From the results depicted in Figure 3 it becomes clear that there is hardly any scenario, where DNNs as periodicity classifiers are outperformed. Besides experiments for synthetic data presented so far, the authors also evaluated their method on real-world data. Table 4 shows that DNNs perform very well also in this regime especially for the first two data sets. However, they are outperformed for the third depicted data set.

real-world periodicity

Table 4. DNNs as binary periodicity classifiers perform best for 2 out of 3 data sets.

To obtain results for research question 2, the BioClock data set is divided into 70% training and 30% testing data. The BIO_CLOCK system is able to accurately predict the missing time of experiment with a mean absolute error of 75 minutes. In addition to this overall results obtained from all data, the authors divide the BioClock data set into several subsets corresponding to data from different tissues wild type mouse cells. Two of the four considered data subsets are created by using only brain and liver data, respectively. In addition, Set1 contains data from the adrenal gland, fat, gut, kidney, lung and muscle. Set 2 similarly agglomerates data from the aorta, colon, fibroblast, heart, macrophages and pituitary gland. Ideally, the measurement time prediction would become more reliable through this restriction to four homogeneous data sets. Similar to the first result regarding research question 1, the data are split into 70% training and 30% testing data.

Table 5 presents the mean absolute error of the measurement time prediction. Unsurprisingly, a classifier trained on one subset of data performs significatly worse when applied to data from different origins. However, a classifier trained on all data is always nearly as good or even better than a specialized DNN.

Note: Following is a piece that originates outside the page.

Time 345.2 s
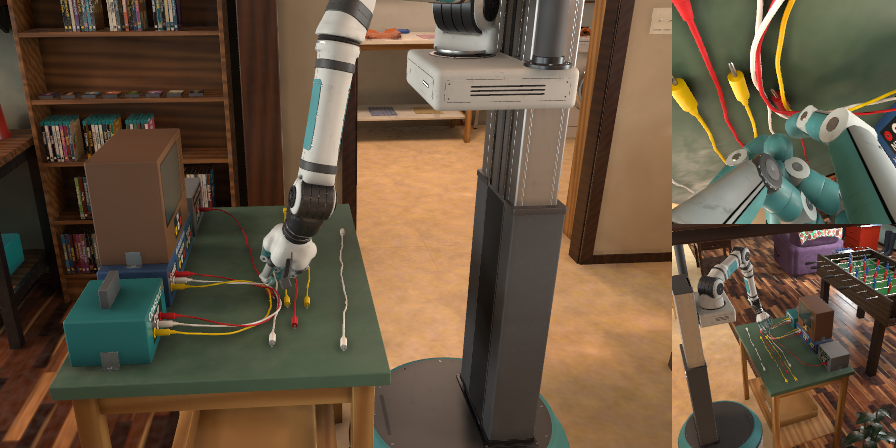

measurement time estimation

Table 5. DNNs perform well as estimators for measurement time.

Conclusion

DNNs are able to answer both posed reasearch questions adequately: For time-series data like BioCycle, they can reliably predict periodicity as a boolean decision variable or quantitatively in terms of the period, lag and amplitude (results not shown here). For data without time measurement, the missing time can be reconstruced by the DNN system BIO_CLOCK. Unsurprisingly, both systems gain accuracy through the use of more data.